After resume, MSI-X interrupts can be silently dropped because the ITS
hardware state does not match the software its_device state. The
in-memory tables pointed at by GITS_BASER survive suspend, but the ITS
has been reset and must be reconfigured via ITS commands, per the GICv3
ITS architecture specification §5.6.1 (Enabling an ITS). Some ITS
implementations also keep internal state that is only populated via ITS
commands rather than by reading guest/firmware memory on demand, so
restoring GITS_BASER alone is not enough.

Before commit 713335b6ee29 ("irqchip/gic-v3-its: Implement
.msi_teardown() callback"), pci_free_irq_vectors() tore down the
its_device (MAPD valid=0, ITT freed) and pci_alloc_irq_vectors() rebuilt
it (MAPD valid=1). Drivers that disabled/re-enabled MSI-X across
suspend/resume (e.g. ENA, NVMe) thus reprogrammed the ITS as a side
effect. After commit 713335b6ee29 ("irqchip/gic-v3-its: Implement
.msi_teardown() callback"), device teardown moved to .msi_teardown(),
which only runs when the MSI domain is removed (driver unbind). Since
the MSI domain persists across suspend/resume, MAPD is never replayed.

Fix this in its_restore_enable() and its_cpu_init_collection() by
walking the preserved software state and re-issuing the ITS commands
needed to bring the hardware back in sync:

  1. For each device, issue MAPD(V=0), zero the ITT, then MAPD(V=1)
     with the same parameters. §5.3.10 makes MAPD(V=1) with a non-zero
     ITT UNPREDICTABLE, so the ITT must be zeroed first.
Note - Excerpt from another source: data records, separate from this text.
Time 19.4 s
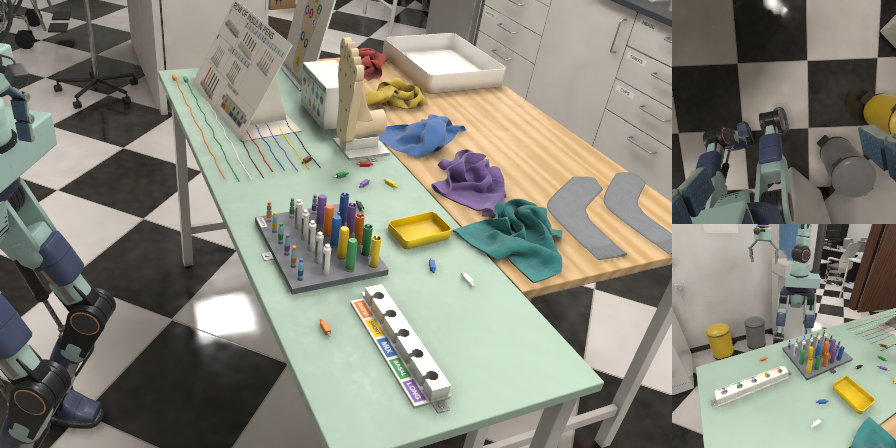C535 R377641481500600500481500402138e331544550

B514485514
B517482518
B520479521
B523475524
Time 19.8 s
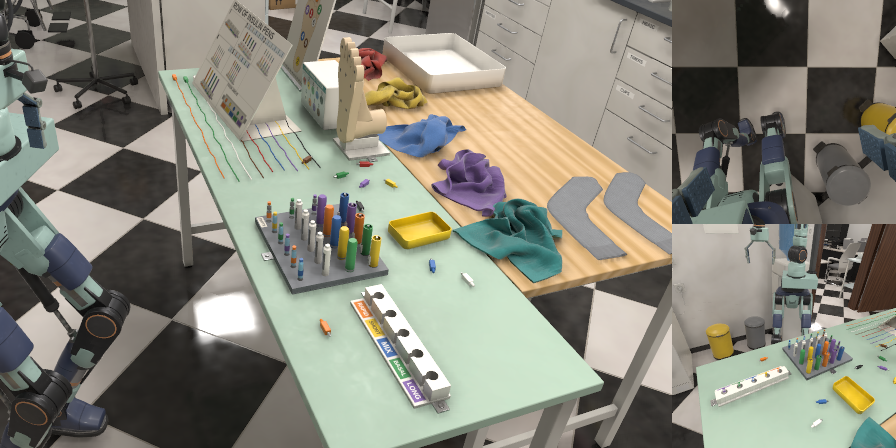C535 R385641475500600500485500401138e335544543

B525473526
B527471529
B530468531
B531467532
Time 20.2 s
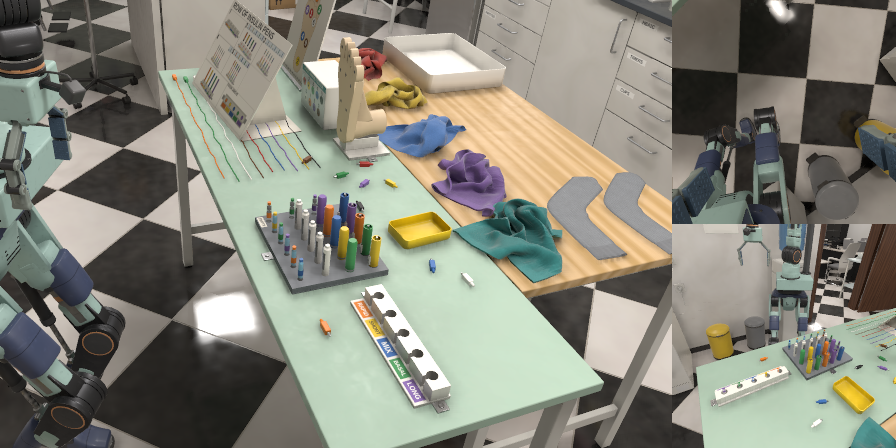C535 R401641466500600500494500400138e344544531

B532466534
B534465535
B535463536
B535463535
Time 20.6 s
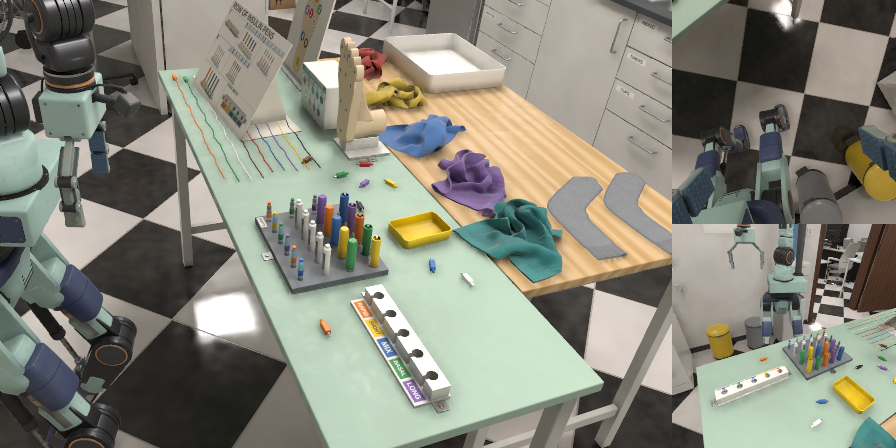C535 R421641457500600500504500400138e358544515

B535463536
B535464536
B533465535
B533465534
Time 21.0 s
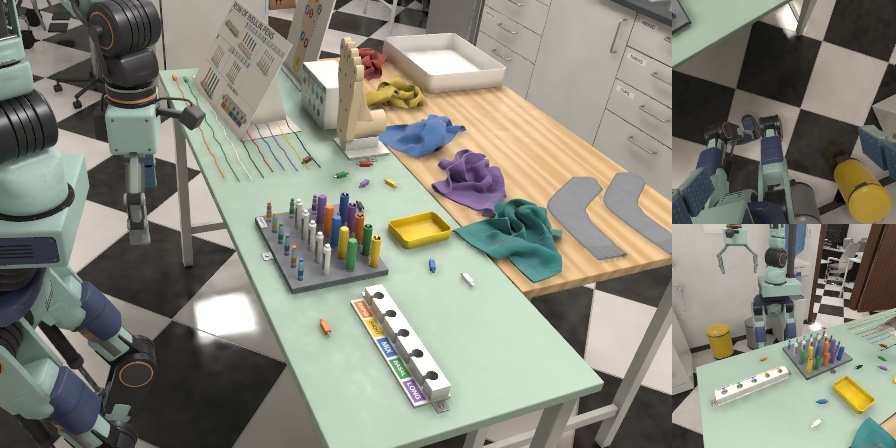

  2. Restore every CPU's collection (MAPC) and replay MAPTI for events
     targeting that CPU, once all target collections have been mapped.
     The per-event replay is driven by a bool parameter to
     its_cpu_init_collection() so that every ITS on a given CPU gets
     its MAPTIs restored. For the boot CPU, which does not traverse
     its_cpu_init_collections() on resume, replay is driven directly
     from its_restore_enable() for every ITS; the HCC optimisation
     that previously skipped MAPC for memory-resident collections on
     the boot CPU is dropped, matching what secondary CPUs already do
     in their normal cpuhp startup path. For secondary CPUs, replay
     is gated by a cpumask armed by its_restore_enable() once per
     resume cycle so that normal CPU hotplug is unaffected.

GICv4 vLPI state is skipped here: vLPIs are hypervisor-only, replayed
through separate GICv4 VM resume paths, and not relevant to guest
kernels or to this fix.

Tested on EC2 c6gn.16xlarge (ARM64 Graviton). Without the fix,
hibernation resume fails 100% with:

  ena 0000:00:05.0: The ena device sent a completion but the driver
  didn't receive a MSI-X interrupt (cmd 3)
  ena 0000:00:05.0: Failed to create IO CQ. error: -62

With the fix, hibernation resume works reliably.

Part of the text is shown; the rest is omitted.